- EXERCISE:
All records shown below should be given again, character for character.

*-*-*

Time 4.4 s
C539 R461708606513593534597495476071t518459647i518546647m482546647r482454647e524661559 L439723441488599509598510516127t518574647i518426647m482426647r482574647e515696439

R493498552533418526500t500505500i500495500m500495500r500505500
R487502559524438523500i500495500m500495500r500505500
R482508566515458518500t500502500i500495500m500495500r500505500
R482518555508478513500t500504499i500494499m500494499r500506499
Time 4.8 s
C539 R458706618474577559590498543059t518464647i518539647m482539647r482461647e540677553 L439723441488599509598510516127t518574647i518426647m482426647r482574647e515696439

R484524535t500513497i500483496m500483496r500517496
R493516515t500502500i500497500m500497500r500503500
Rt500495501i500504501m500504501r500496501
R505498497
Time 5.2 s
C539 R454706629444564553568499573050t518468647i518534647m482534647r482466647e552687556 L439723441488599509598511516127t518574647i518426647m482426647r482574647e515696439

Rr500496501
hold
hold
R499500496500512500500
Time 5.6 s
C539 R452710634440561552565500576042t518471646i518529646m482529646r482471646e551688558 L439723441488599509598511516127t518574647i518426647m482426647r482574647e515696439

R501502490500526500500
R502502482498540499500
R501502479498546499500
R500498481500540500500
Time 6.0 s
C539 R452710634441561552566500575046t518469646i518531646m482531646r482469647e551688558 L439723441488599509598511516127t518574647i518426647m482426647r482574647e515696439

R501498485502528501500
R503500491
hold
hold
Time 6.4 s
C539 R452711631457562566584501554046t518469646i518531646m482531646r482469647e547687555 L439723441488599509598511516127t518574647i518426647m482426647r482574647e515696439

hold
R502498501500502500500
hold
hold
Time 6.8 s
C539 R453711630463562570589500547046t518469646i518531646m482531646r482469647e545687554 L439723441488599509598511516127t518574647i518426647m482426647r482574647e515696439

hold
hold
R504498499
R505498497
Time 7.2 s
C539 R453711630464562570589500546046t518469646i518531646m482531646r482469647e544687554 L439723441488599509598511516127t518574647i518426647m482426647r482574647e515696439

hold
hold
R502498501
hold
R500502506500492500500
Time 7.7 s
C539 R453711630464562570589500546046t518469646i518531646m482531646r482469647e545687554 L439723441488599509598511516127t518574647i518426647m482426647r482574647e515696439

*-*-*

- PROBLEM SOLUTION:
Time 4.4 s
C539 R461708606513593534597495476071t518459647i518546647m482546647r482454647e524661559 L439723441488599509598510516127t518574647i518426647m482426647r482574647e515696439

R493498552533418526500t500505500i500495500m500495500r500505500
R487502559524438523500i500495500m500495500r500505500
R482508566515458518500t500502500i500495500m500495500r500505500
R482518555508478513500t500504499i500494499m500494499r500506499
Time 4.8 s
C539 R458706618474577559590498543059t518464647i518539647m482539647r482461647e540677553 L439723441488599509598510516127t518574647i518426647m482426647r482574647e515696439

R484524535t500513497i500483496m500483496r500517496
R493516515t500502500i500497500m500497500r500503500
Rt500495501i500504501m500504501r500496501
R505498497
Time 5.2 s
C539 R454706629444564553568499573050t518468647i518534647m482534647r482466647e552687556 L439723441488599509598511516127t518574647i518426647m482426647r482574647e515696439

Rr500496501
hold
hold
R499500496500512500500
Time 5.6 s
C539 R452710634440561552565500576042t518471646i518529646m482529646r482471646e551688558 L439723441488599509598511516127t518574647i518426647m482426647r482574647e515696439

R501502490500526500500
R502502482498540499500
R501502479498546499500
R500498481500540500500
Time 6.0 s
C539 R452710634441561552566500575046t518469646i518531646m482531646r482469647e551688558 L439723441488599509598511516127t518574647i518426647m482426647r482574647e515696439

R501498485502528501500
R503500491
hold
hold
Time 6.4 s
C539 R452711631457562566584501554046t518469646i518531646m482531646r482469647e547687555 L439723441488599509598511516127t518574647i518426647m482426647r482574647e515696439

hold
R502498501500502500500
hold
hold
Time 6.8 s
C539 R453711630463562570589500547046t518469646i518531646m482531646r482469647e545687554 L439723441488599509598511516127t518574647i518426647m482426647r482574647e515696439

hold
hold
R504498499
R505498497
Time 7.2 s
C539 R453711630464562570589500546046t518469646i518531646m482531646r482469647e544687554 L439723441488599509598511516127t518574647i518426647m482426647r482574647e515696439

hold
hold
R502498501
hold
R500502506500492500500
Time 7.7 s
C539 R453711630464562570589500546046t518469646i518531646m482531646r482469647e545687554 L439723441488599509598511516127t518574647i518426647m482426647r482574647e515696439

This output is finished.